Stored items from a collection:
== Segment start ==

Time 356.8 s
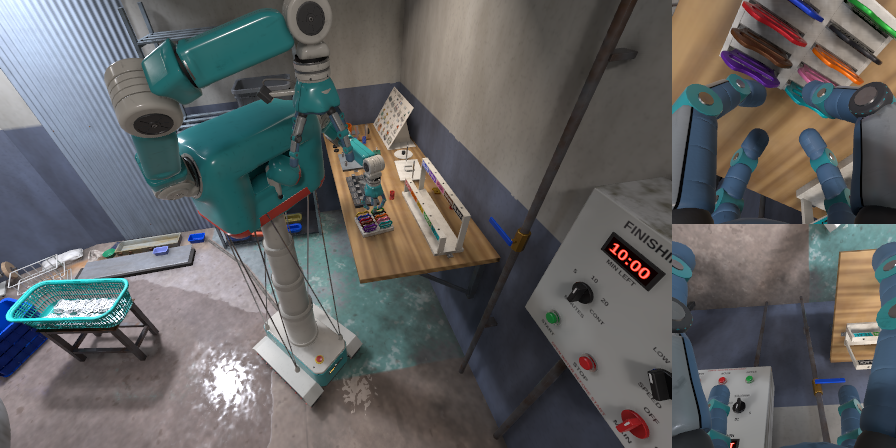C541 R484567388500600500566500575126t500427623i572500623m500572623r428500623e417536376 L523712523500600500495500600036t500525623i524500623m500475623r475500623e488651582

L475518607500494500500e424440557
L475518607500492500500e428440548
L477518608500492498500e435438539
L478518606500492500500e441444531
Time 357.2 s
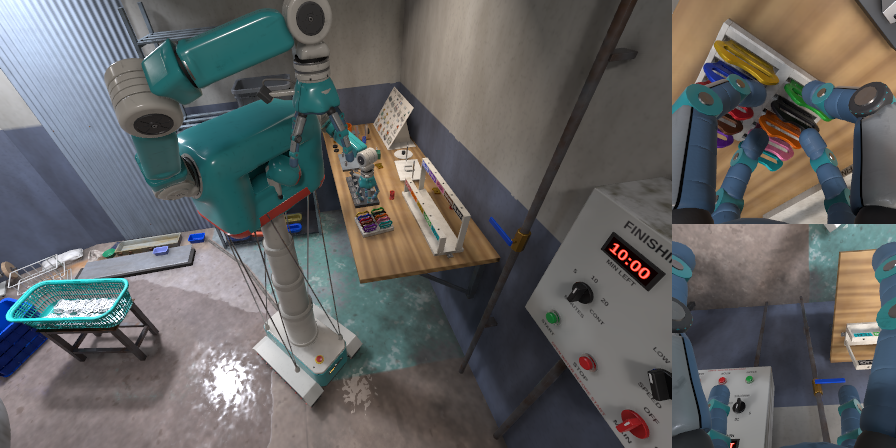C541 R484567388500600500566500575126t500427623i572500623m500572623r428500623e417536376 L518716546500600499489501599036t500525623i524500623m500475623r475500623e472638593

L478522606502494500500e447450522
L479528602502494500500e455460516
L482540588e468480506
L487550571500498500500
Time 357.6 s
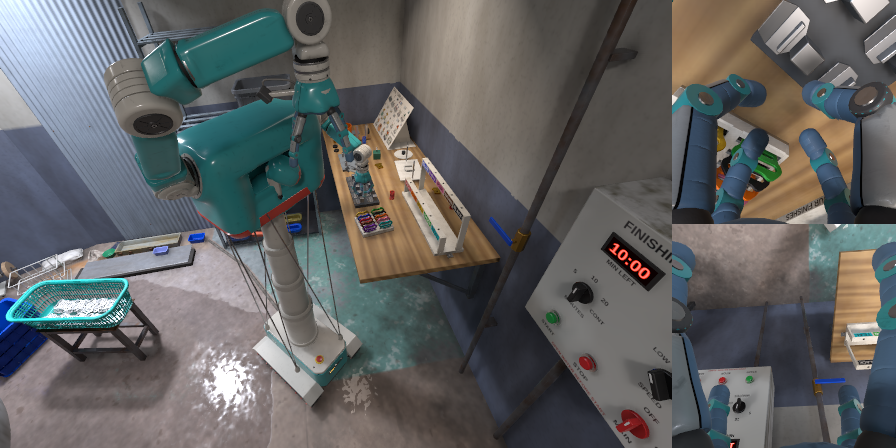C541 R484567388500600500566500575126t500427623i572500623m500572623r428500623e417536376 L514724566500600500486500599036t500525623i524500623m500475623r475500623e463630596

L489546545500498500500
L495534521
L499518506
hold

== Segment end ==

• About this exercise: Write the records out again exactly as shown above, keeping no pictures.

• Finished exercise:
Time 356.8 s
C541 R484567388500600500566500575126t500427623i572500623m500572623r428500623e417536376 L523712523500600500495500600036t500525623i524500623m500475623r475500623e488651582

L475518607500494500500e424440557
L475518607500492500500e428440548
L477518608500492498500e435438539
L478518606500492500500e441444531
Time 357.2 s
C541 R484567388500600500566500575126t500427623i572500623m500572623r428500623e417536376 L518716546500600499489501599036t500525623i524500623m500475623r475500623e472638593

L478522606502494500500e447450522
L479528602502494500500e455460516
L482540588e468480506
L487550571500498500500
Time 357.6 s
C541 R484567388500600500566500575126t500427623i572500623m500572623r428500623e417536376 L514724566500600500486500599036t500525623i524500623m500475623r475500623e463630596

L489546545500498500500
L495534521
L499518506
hold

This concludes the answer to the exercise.